Se non sapete chi è Lupo Solitario, non avete vissuto gli anni '80. La saga di Librogame scritta da Joe Dever è una delle migliori e più caratterizzanti di questo "genere" dato per estinto, ed ha appassionato intere generazioni, che ancora ricordano i pomeriggi passati a scegliere le Arti Ramas con cui affrontare le avventure e ad ululare dietro alla (odiatissima) Tabella del Destino.
Fatevi un favore, quindi, e rimediate: il prossimo 12 dicembre uscirà la ristampa del primo volume (I Signori Delle Tenebre), con sovracoperta a colori ed un in formato "di spessore".
C'è anche il caso che non sappiate proprio cos'è un Librogame: e allora sarà un po' difficile trasmettervi l'entusiasmo per il progetto del team italiano Forge Reply, che pubblica su App Store e dispositivo Android il primo dei quattro atti di Joe Dever's Lone Wolf, titolo che vuole tradurre in linguaggio videoludico l'immaginario e le sensazioni che l'autore inglese fu così bravo a creare.

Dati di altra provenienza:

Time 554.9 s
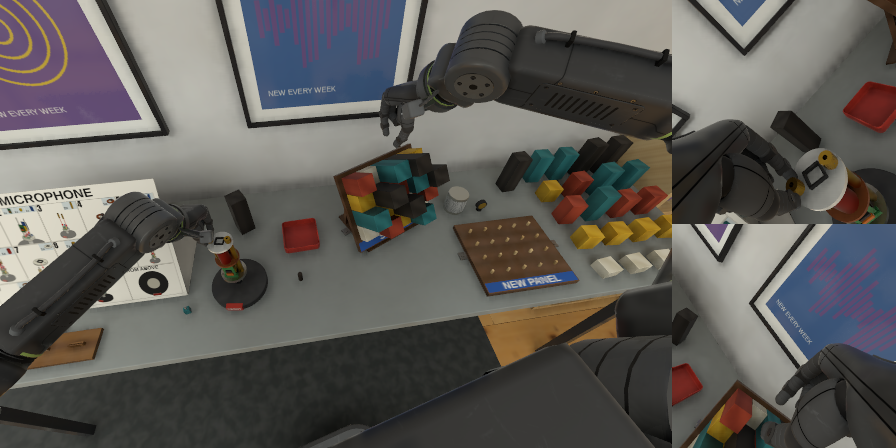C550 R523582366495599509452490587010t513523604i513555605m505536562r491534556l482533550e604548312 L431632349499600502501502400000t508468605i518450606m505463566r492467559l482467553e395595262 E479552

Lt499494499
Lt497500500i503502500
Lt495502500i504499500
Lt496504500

Ma badate bene: qui non si tratta di un "GameBook" in formato digitale, solo da leggere e da sfogliare. I lineamenti del progetto sono ben diversi, le ambizioni finalmente maggiori. L'idea è infatti quella di lavorare direttamente sull'IP per ammodernarla un po', recuperando il fascino dell'ambientazione e dei personaggi, ma spingendosi oltre sia dal punto di vista artistico che sul fronte ludico. Da una parte, quindi, artwork evocativi ed uno stile molto più vicino ai canoni di un Dark Fantasy di matrice europea, dall'altra uno svolgimento che mescoli sessioni narrative con combattimenti da RPG in tempo reale.

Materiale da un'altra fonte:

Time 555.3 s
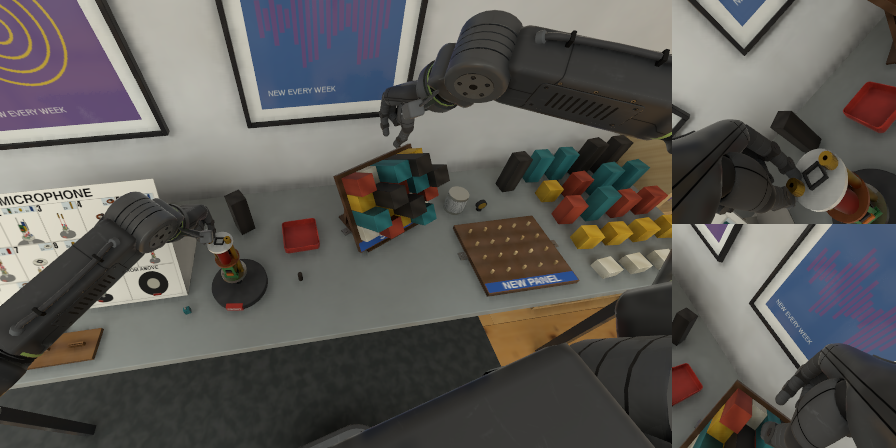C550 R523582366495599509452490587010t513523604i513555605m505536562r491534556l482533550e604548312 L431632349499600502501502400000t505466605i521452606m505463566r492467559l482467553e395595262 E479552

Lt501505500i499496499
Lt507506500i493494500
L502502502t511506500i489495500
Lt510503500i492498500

Il risultato è, lo diciamo senza timor di smentita, uno dei migliori titoli mobile degli ultimi anni: avvincente, originale, impegnativo, Lone Wolf conia un genere tutto suo, e ci rende decisamente fieri del lavoro di un team tutto italiano.

Un Joe Dever in piena forma

Joe Dever's Lone Wolf mette subito in chiaro una cosa: il videogame non rinnega la tradizione narrativa della serie di librogame, ed anzi cerca di far rivivere ai giocatori le emozioni di tutte le ore passate fra le pagine ingiallite a selezionare paragrafi e squarciare Giak e signori oscuri. Sullo schermo dell'iPad si manifesta la versione digitale di un vecchio libro a stampa, come fosse illuminato dalla luce tenue di una candela. La prosa densa di Joe Dever si apre davanti ai nostri occhi, raccontandoci le sensazioni del protagonista, e tutto quello che vediamo intorno. La regolare maestria e la capacità di una sintesi piena ed espressiva sono immutate: Joe non ha certo perso il suo smalto. Sfogliamo le pagine con uno swipe, mentre girando il device abbiamo un'inquadratura più ampia su quello che sembra il tavolo di un appassionato di GDR cartacei, che ospita la mappa di gioco ed i menù con l'equipaggiamento e le statistiche del personaggio.
Prima di cominciare l'avventura, infatti, ci viene chiesto di delineare il profilo del nostro protagonista: un guerriero irruento oppure calcolatore, abile nell'uso della spada o dell'ascia?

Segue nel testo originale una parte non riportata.